U.S. automakers dodged a bullet when they revitalized sales and brought consumers back into the showrooms with zero percent financing in the wake of the Sept. 11 terrorist attacks on the United States. The question now, as General Motors Corp. North America Chairman Bob Lutz pointed out at the Los Angeles Auto Show, is: What do they do for an encore?

While the zero percent deals are being discontinued, automakers appear poised to replace them with cash-back incentives that may be just as costly.

With U.S. consumer confidence apparently on the upturn, some auto industry executives are starting to openly question whether boosting

rebates to prop up unit sales does more harm than good to the bottom line and to their relationship with vehicle buyers.

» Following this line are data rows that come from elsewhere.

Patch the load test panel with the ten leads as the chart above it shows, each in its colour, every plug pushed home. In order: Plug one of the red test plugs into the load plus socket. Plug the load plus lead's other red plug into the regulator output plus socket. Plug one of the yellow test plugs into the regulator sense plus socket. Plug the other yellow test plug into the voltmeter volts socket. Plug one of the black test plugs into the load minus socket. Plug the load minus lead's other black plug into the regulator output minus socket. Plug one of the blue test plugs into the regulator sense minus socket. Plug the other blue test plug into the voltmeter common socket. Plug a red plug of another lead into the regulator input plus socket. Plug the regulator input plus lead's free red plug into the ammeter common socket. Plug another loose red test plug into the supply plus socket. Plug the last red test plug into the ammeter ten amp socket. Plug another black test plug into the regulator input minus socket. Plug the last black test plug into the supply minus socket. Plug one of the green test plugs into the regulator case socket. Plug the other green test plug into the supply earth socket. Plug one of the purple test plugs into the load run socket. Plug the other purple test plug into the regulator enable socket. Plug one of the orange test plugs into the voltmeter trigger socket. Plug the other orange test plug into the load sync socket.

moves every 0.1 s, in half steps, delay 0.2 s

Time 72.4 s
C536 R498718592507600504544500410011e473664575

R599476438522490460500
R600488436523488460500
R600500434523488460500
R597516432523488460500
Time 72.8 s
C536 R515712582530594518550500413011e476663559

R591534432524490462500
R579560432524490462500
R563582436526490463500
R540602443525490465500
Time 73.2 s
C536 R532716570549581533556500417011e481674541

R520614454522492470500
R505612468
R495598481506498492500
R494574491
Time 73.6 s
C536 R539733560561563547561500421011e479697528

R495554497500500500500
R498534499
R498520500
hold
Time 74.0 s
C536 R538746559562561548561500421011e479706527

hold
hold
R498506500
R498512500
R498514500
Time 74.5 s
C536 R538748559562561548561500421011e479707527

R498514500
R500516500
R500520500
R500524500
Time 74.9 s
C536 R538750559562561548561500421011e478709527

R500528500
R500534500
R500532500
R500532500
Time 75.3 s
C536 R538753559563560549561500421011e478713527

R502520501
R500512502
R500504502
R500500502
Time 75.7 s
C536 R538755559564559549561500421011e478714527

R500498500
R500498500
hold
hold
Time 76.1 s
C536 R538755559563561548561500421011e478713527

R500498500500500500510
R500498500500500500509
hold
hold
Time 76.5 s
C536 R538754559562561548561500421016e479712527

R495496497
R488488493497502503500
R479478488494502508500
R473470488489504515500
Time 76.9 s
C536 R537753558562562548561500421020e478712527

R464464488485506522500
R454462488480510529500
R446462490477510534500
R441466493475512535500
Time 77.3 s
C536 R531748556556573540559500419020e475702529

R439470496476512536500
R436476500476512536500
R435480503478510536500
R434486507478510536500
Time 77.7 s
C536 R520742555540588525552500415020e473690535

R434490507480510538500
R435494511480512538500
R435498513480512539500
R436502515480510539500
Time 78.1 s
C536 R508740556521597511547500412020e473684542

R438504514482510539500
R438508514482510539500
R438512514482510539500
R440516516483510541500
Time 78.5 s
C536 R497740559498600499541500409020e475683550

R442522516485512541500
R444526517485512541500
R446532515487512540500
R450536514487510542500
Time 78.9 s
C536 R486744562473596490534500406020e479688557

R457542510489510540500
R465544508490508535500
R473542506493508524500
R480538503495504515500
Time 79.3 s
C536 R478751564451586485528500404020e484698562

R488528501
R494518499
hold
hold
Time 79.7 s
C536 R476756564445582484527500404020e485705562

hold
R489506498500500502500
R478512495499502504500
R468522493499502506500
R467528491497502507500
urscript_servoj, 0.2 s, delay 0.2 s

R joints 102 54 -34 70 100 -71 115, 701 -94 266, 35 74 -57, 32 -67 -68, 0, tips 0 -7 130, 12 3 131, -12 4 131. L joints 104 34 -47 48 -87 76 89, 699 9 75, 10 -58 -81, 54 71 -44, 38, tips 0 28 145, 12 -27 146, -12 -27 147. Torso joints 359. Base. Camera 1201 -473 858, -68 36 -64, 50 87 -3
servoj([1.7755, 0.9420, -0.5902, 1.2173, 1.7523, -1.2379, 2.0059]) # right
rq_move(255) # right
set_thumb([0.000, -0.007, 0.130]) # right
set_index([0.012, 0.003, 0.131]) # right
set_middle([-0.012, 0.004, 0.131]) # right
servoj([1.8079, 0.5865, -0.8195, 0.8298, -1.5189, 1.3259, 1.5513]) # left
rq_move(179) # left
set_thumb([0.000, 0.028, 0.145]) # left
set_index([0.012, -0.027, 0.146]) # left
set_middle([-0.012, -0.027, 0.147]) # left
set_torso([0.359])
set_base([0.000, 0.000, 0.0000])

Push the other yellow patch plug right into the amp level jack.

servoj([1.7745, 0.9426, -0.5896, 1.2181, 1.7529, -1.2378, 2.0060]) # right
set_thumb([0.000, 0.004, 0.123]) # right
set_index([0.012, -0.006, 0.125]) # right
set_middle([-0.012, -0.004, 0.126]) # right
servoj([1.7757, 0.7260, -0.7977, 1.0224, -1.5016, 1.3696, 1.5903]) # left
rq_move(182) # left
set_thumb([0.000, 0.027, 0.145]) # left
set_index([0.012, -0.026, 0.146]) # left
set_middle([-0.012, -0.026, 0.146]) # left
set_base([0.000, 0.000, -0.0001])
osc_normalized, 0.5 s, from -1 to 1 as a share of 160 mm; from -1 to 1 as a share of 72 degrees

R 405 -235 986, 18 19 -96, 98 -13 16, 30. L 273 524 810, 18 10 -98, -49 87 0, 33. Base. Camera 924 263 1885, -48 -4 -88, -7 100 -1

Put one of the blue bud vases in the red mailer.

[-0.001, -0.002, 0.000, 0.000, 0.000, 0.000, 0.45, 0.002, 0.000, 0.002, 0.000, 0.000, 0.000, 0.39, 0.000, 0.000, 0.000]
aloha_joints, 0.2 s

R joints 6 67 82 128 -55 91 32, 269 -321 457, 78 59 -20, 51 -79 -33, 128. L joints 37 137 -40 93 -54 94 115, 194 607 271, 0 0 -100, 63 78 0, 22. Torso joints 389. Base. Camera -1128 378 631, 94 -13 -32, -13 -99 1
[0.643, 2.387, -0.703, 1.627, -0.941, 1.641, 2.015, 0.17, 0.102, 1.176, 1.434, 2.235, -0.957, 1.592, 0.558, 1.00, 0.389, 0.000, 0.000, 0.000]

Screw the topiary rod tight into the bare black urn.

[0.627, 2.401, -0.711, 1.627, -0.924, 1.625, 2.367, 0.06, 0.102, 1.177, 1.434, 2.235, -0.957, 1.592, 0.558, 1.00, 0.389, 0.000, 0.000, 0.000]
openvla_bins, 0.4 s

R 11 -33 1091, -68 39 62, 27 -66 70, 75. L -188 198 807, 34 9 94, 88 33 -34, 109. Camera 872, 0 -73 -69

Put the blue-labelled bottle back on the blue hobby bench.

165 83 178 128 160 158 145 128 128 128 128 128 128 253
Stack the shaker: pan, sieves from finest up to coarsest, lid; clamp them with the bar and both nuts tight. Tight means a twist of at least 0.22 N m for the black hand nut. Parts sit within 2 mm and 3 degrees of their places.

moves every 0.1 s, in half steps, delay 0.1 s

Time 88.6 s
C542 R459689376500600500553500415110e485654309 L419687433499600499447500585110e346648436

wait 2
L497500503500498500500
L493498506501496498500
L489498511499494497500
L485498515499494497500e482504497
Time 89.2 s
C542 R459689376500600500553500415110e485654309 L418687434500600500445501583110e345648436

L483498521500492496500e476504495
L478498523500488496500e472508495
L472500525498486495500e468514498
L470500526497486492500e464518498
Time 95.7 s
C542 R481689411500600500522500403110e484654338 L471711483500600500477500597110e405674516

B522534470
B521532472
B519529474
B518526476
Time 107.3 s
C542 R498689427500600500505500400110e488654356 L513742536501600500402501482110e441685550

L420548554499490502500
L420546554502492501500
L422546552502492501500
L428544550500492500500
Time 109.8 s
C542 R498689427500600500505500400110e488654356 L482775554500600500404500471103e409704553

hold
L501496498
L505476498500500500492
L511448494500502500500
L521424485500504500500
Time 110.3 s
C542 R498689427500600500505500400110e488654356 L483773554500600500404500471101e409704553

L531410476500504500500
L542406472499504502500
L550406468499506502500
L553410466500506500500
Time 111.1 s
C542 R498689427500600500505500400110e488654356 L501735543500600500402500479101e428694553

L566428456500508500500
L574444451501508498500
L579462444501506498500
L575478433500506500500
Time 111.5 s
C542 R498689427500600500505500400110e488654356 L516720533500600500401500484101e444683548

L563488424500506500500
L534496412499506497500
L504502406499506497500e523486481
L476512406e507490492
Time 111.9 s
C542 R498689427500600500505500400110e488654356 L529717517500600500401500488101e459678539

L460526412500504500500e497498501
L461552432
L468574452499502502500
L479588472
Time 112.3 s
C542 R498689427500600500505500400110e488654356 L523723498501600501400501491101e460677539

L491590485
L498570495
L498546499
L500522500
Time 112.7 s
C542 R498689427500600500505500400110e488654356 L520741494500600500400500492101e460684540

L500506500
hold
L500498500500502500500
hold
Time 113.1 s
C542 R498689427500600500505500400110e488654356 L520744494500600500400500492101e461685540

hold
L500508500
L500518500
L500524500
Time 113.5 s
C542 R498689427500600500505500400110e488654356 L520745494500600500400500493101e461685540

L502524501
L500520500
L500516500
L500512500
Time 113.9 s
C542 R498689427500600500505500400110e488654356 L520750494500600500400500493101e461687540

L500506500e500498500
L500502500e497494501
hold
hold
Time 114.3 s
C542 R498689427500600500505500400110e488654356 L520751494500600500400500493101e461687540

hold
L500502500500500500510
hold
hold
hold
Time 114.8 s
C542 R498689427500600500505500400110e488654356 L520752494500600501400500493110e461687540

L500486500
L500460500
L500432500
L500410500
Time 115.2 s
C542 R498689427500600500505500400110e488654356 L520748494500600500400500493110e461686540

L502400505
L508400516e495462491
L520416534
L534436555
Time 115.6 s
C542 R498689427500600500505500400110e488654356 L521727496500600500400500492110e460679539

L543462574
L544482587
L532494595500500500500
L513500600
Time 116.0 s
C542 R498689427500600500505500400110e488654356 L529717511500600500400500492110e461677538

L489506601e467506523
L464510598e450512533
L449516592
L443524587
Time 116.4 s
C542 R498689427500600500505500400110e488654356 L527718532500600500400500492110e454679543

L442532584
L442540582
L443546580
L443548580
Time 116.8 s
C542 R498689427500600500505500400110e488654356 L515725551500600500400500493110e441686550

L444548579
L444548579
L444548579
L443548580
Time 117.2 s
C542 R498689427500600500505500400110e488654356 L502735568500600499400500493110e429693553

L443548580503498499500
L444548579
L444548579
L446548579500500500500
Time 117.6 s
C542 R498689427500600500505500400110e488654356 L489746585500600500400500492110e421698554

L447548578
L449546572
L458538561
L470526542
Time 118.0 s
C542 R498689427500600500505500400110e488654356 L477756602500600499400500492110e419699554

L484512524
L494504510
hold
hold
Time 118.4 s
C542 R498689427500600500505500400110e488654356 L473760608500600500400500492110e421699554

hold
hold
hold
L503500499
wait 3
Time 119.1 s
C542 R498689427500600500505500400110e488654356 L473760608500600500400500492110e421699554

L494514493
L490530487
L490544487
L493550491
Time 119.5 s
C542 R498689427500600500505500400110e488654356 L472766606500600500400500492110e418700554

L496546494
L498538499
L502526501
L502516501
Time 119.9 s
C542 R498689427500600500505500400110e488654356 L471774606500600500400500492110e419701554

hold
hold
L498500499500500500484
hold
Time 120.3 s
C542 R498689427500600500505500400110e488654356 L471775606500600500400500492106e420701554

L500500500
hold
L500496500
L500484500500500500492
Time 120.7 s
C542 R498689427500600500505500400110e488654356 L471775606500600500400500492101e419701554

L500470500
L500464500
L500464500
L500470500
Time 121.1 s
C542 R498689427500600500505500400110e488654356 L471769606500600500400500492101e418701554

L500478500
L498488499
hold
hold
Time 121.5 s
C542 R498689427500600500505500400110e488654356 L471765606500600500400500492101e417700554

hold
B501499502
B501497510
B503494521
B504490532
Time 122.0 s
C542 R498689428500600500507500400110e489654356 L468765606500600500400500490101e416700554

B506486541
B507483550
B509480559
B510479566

Many Wall Street analysts say that rather than tapping into a greater overall demand for vehicles, zero percent interest deals merely "pulled forward" buyers who otherwise would have bought vehicles in the coming months.

Auto executives at Detroit's annual auto

extravaganza have predicted U.S. car sales will drop 10 percent or more this year. Still, new vehicle designs, the continued strength of sales of light trucks and SUVs, and an predicted drop in unemployment by spring could add up to a respectable year for automakers, said Paul Taylor, chief economist for the National Automobile Dealers Association (NADA).

"There are still very strong incentives out there," including 2.9 to 6.9 percent financing, Taylor told the San Francisco Chronicle. Taylor predicts sales of 15.9 million new vehicles in the United States in 2002, down from 17.1 million last year.